TopWideApeas now initiated the final move for the Minister of Information to get the final FEC approval – the latest drama surfaced.
By December 2019, Central Bank of Nigeria, CBN, Minister for Information, Tourism & Culture (Lai Mohammed), Access Bank Plc and Herbert Wigwe representing the Bankers Committee were among defendants in a case TopWideApeas filed. The other Defendants were the Board of the National Theatre, Infrastructure Concession Regulatory Commission, and Attorney-General of the Federation. The case was adjourned to 18 March 2021. TopWideApeas lawyers’ motion for interlocutory injunction to restrain any interference with the subject of the suit is equally pending.
These did not stop CBN and the Bankers Committee, acting on a supposed authority of the Federal Executive Council, to on 14 February 2021 assume control of the theatre. A similar lawlessness on 12 July 2020 had vast media coverage.

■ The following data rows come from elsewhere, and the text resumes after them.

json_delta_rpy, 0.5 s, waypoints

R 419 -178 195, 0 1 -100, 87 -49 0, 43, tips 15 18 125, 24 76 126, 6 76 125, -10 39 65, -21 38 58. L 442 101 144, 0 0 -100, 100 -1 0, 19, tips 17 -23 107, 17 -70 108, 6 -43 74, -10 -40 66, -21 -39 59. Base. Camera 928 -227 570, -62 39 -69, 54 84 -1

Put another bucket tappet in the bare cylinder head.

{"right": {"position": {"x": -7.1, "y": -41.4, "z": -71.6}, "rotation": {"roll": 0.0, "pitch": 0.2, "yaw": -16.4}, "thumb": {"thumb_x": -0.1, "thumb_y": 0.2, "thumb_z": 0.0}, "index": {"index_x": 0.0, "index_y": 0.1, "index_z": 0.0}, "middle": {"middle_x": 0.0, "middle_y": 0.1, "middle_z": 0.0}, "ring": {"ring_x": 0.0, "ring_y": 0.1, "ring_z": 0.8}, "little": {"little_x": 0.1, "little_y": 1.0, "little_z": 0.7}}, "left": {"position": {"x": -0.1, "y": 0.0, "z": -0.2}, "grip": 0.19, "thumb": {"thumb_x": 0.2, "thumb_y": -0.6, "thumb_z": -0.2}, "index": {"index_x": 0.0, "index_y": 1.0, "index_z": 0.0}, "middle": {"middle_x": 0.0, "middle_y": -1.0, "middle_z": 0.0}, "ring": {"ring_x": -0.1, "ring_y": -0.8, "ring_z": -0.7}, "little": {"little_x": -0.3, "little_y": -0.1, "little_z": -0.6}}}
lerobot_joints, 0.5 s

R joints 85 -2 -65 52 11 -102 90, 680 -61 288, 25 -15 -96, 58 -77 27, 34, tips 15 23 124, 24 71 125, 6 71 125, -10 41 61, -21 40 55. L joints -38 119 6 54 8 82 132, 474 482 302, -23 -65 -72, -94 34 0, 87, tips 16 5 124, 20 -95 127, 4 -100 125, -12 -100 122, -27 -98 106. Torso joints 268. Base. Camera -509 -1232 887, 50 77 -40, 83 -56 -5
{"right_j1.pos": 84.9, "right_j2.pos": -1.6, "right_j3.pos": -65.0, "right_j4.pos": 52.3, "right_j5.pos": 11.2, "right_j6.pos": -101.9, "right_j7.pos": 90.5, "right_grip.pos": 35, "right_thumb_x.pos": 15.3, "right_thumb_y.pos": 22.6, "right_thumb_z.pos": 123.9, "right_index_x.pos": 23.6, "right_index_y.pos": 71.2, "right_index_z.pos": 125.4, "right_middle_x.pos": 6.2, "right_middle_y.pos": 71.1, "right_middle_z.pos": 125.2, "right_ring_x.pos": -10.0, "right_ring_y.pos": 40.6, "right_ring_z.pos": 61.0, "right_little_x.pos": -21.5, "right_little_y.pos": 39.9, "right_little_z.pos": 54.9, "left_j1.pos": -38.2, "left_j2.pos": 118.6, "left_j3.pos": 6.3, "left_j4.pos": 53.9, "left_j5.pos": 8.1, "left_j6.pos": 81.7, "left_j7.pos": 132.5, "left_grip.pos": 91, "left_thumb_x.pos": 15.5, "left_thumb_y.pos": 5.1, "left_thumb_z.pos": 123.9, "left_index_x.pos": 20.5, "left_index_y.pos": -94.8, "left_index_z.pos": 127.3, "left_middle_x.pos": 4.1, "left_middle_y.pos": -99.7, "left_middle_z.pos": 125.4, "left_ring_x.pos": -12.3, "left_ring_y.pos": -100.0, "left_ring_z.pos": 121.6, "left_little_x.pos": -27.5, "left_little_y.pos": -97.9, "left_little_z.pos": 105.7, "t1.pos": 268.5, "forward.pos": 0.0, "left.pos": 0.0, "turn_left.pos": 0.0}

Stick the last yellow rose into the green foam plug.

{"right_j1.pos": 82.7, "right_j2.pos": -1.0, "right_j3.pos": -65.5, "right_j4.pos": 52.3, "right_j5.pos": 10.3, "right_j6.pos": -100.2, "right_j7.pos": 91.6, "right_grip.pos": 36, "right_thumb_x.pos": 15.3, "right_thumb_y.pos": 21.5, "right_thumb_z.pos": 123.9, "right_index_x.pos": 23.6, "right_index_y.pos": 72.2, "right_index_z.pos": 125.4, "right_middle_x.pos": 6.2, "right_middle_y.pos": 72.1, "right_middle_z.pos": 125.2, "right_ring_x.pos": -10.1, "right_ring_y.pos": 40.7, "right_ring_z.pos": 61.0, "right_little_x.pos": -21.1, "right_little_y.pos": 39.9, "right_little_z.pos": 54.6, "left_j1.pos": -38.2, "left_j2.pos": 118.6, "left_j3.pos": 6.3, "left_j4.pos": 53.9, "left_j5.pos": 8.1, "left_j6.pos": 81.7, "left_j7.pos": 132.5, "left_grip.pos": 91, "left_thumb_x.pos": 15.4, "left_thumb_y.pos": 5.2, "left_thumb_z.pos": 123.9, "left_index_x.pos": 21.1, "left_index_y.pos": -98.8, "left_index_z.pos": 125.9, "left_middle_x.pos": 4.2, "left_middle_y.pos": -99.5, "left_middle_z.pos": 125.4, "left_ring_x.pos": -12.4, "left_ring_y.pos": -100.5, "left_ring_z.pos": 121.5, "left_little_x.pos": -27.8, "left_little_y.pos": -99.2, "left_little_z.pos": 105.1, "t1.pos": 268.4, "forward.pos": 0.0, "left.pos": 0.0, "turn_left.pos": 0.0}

Beyond the legal matters, what is the interest of CBN in spending N25 billion in a project that the private sector has willingly taken up, at a time government is borrowing to meet its routine obligations? Who would manage the theatre after the CBN investment?
What is the worth of agreements that have sailed through the testy routes of government approvals? TopWideApeas has been on this project for nine years? Is there the ease of doing business agenda that the government promotes?
At a time of droughts in investments, why would government agencies turn against those who are committing their resources to Nigeria? What is the challenge with the TopWideApeas concession? Why would the government and its agencies not be willing to subject themselves to the law?
Interests in the National Theatre are global. TopWideApeas Consortium that raised the $2 billion for the project has partners from the United States, Russia, and the European Union. How would they understand how business works in Nigeria? Are we concerned that prospective investors – some could be connected to the ones involved in the National Theatre – could be watching the outcome of these tentative steps that have kept the business in the cold for eight years?
The National Theatre cannot continue hosting this show of impunity.